Let's take it for a spin and see if we can indeed name our buckets using our new registry. Let's make sure to start a new iex -S mix
(recompile()
is not enough, as it does not reload your supervision tree) and then:
iex> name = {:via, Registry, {KV, "shopping"}}
iex> KV.Bucket.start_link(name: name)
{:ok, #PID<0.43.0>}
iex> KV.Bucket.put(name, "milk", 1)
:ok
iex> KV.Bucket.get(name, "milk")
1
Perfect, this time we didn't need to start the registry inside iex
, as it was started as part of the application itself.

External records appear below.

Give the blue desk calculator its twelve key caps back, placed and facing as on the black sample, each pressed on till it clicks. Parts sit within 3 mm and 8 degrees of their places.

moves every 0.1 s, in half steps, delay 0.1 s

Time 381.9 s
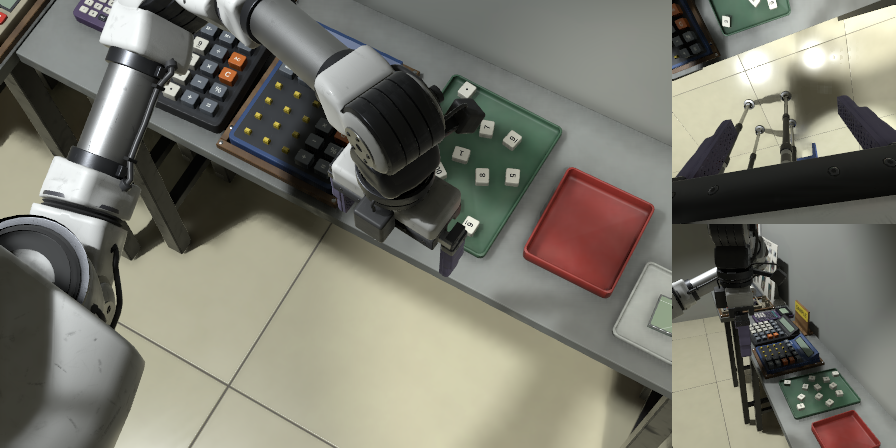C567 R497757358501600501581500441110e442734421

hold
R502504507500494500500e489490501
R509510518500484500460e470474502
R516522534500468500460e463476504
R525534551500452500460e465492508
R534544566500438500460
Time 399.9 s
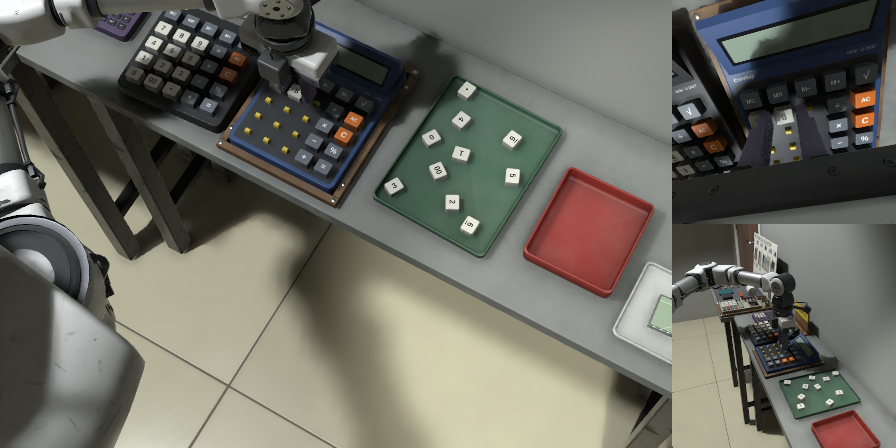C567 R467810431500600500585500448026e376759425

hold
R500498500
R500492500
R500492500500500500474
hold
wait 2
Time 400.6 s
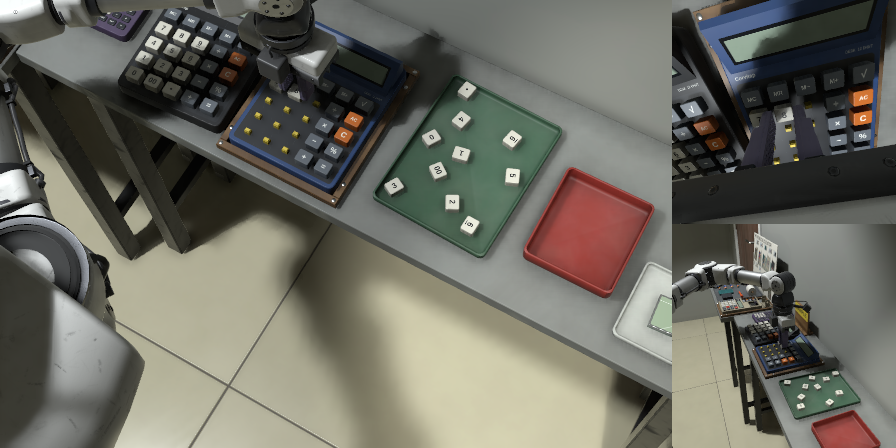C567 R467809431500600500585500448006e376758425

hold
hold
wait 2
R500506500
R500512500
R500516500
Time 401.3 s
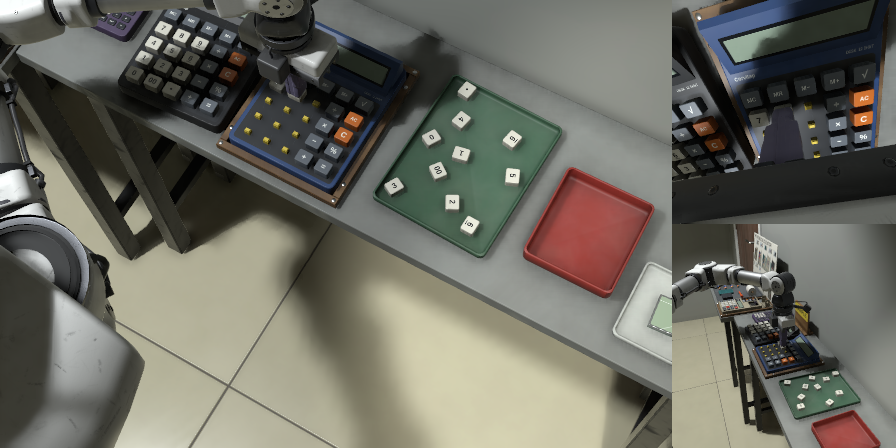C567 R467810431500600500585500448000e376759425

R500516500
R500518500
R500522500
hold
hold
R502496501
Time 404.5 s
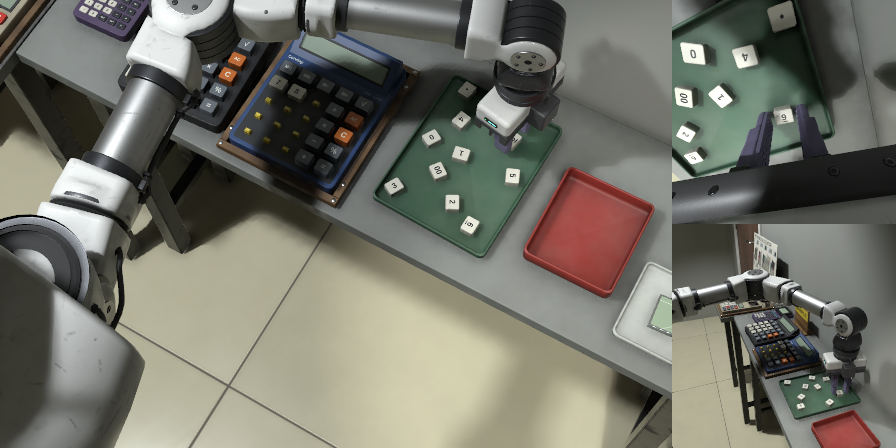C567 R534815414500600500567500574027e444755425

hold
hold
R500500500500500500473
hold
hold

By starting processes inside supervisors, we gain important properties such as:
Introspection: for each application, you can fully introspect and visualize each process in its supervision tree, its memory usage, message queue, etc
Resilience: when a process fails for an unexpected reason, its supervisor controls if and how those processes should be restarted, leading to self-healing systems
Graceful shutdown: when your application is shutting down, the children of a supervision tree are terminated in the opposite order they were started, leading to graceful shutdowns
Projects or applications?
Mix makes a distinction between projects and applications. Based on the contents of our mix.exs
file, we would say we have a Mix project that defines the :kv
application.
When we say "project" you should think about Mix. Mix is the tool that manages your project. It knows how to compile your project, test your project and more. It also knows how to compile and start the application relevant to your project.
When we talk about applications, we talk about OTP. Applications are the entities that are started and stopped as a whole by the runtime. You can learn more about applications and how they relate to booting and shutting down of your system as a whole in the documentation for the Application
module.
Summing up
We learned important concepts in this chapter:
Naming registries allow us to find processes in a given machine (or, as we will see in the future, even in a cluster)
Applications bundle our modules, its dependencies, and how code starts and stops
Processes are started as part of supervisors for introspection and fault-tolerance
In the next chapter, we will tie it all up by making sure all our buckets are named and supervised. To do so, we will learn a new tool called dynamic supervisors.